With recent update we now allow trailing commas in JSON objects and arrays.
About a week ago the customer contacted us to help him to build JSON for his Call URL action. Based on two non-required text fields he needed to generate an array with zero, one or two elements.
It turned out to be a non-trivial task. Off two fields we have 4 possible combinations: empty array, one-element array with the content of Field 1, one-element array with the content of Field 2, and finally two-elements array with both Field 1 and Field 2. Something like:
<%? IsNull([Field 1]) and IsNull([Field 2])%>
[]
<%?%>
<%? not IsNull([Field 1]) and IsNull([Field 2])%>
[
<%=[Field 1]%>
]
<%?%>
<%? IsNull([Field 1]) and not IsNull([Field 2])%>
[
<%=[Field 2]%>
]
<%?%>
<%? not IsNull([Field 1]) and not IsNull([Field 2])%>
[
<%=[Field 1]%>,
<%=[Field 2]%>
]
<%?%>
But is not four lines of formula a bit too much for two-elements array?
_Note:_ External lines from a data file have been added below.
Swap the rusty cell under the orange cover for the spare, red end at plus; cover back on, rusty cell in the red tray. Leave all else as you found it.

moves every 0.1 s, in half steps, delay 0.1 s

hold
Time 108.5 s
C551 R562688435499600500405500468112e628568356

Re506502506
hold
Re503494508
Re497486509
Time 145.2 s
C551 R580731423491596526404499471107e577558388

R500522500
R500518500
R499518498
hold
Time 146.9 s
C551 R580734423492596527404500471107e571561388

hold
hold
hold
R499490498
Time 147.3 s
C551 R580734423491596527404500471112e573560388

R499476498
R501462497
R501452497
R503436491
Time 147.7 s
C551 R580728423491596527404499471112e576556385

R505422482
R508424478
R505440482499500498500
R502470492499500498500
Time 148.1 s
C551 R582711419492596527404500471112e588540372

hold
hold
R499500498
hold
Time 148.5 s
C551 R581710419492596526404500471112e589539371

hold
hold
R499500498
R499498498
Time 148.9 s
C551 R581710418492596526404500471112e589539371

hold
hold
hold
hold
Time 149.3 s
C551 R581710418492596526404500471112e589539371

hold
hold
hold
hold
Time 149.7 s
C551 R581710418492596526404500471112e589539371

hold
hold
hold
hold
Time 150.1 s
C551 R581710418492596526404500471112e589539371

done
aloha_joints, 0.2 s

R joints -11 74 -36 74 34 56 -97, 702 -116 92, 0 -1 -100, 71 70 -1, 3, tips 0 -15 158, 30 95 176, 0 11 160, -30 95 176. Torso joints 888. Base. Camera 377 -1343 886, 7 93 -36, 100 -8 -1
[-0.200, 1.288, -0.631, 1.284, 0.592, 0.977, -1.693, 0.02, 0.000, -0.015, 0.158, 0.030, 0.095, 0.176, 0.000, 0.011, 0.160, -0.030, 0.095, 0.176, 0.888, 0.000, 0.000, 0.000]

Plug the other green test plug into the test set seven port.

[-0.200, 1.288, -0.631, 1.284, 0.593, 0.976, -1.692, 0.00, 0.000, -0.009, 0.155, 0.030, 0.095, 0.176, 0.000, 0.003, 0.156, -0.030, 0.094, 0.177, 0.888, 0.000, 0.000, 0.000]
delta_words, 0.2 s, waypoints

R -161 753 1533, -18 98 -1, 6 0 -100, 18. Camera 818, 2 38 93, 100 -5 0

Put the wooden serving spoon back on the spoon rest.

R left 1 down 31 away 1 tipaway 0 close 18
Would not it better to write something like this?
[
<%? not IsNull([Field 1])%><%=[Field 1]%>,<%?%>
<%? not IsNull([Field 2])%><%=[Field 2]%><%?%>
]
As we have relatively strict JSON validation the code snippet above will produce an error. The problem is in comma separating two array elements. The code will successfully handle 3 of 4 cases (empty array; Field 2 only; Field 1 and Field 2), but absence of Field 2 generated output will end with dangling comma JSON standard does not allow. Perhaps this can be handled by adding extra conditions but with more optional elements in the array the complexity of the formula will grow exponentially.
So, we decided to do a little tweak. We now allow trailing commas in JSON arrays and objects. That is, we allow the comma after last array element or object’s property-value pair. And we remove them prior to sending the content to the server. With this addition latter snippet becomes valid.